Biogen says new brain infection linked to Tysabri

NEW YORK (Reuters) - Biogen Idec Inc said on Monday it notified regulators of a new case of a potentially deadly brain disease in a patient being treated with its Tysabri multiple sclerosis drug, the fourth such case reported globally this year.

The latest case of the brain infection, known as progressive multifocal leukoencephalopathy (PML), was seen in a European patient that had been taking Tysabri as a stand-alone treatment for 26 months, Biogen said in a regulatory filing.

“The patient is under physician’s care,” company spokeswoman Shannon Altimari said, noting it was too soon to speculate on the prognosis for the patient.

Biogen shares were down 1.2 percent in morning trading, while the stock of its marketing partner, Elan Corp of Ireland, fell 3.7 percent on the New York Stock Exchange.

Shares of Biogen and Elan fell sharply after the drugmakers disclosed on October 29 that a case of PML had been seen in a U.S. patient. In July, the companies reported two cases had emerged in Europe.

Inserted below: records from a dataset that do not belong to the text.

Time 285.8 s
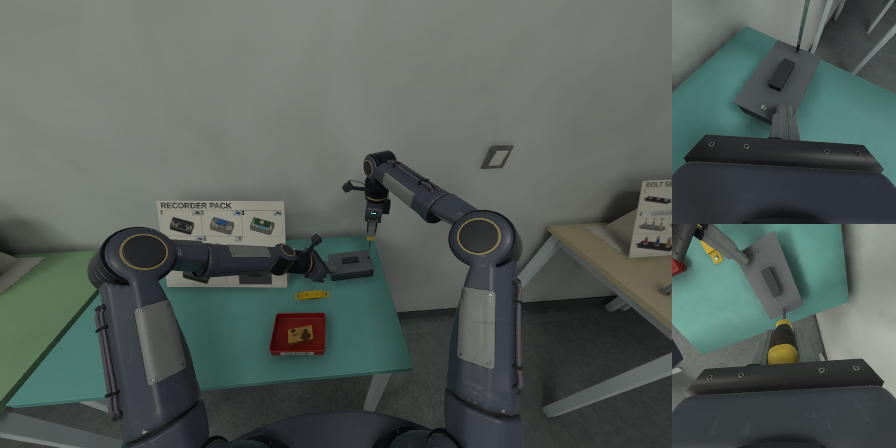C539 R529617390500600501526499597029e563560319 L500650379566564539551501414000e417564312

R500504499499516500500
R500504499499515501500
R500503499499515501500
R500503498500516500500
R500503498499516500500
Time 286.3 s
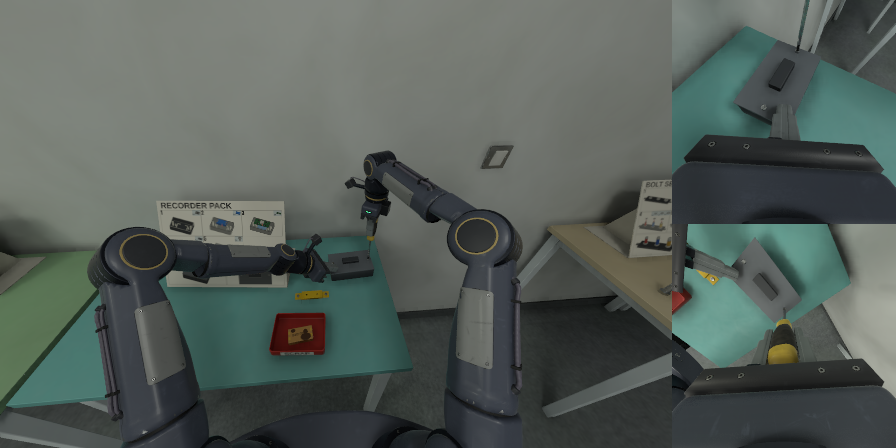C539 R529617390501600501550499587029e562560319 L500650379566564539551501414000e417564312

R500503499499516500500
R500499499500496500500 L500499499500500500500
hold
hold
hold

This year’s four cases are the first to be announced since Tysabri was withdrawn from the market in 2005 after three earlier patients developed the brain infection.

Asked why no cases were seen in 2006 or 2007, Biogen spokeswoman Naomi Aoki on Monday said, “The drug had been taken off the market for a little over a year, and returned in July 2006.”

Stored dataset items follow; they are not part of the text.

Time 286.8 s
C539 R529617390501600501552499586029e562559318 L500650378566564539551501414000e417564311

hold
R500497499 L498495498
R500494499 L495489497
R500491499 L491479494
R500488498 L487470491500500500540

She said Biogen and Elan believe the superior effectiveness of Tysabri in preventing relapses of multiple sclerosis symptoms justifies its use, despite the relatively low risk of

PML.

Aoki said about 35,000 patients worldwide are taking Tysabri, and that the drug in clinical trials was able to produce a 68 percent reduction in relapses.

Rival drugs, by contrast, are able to reduce relapses by only about a third, she said.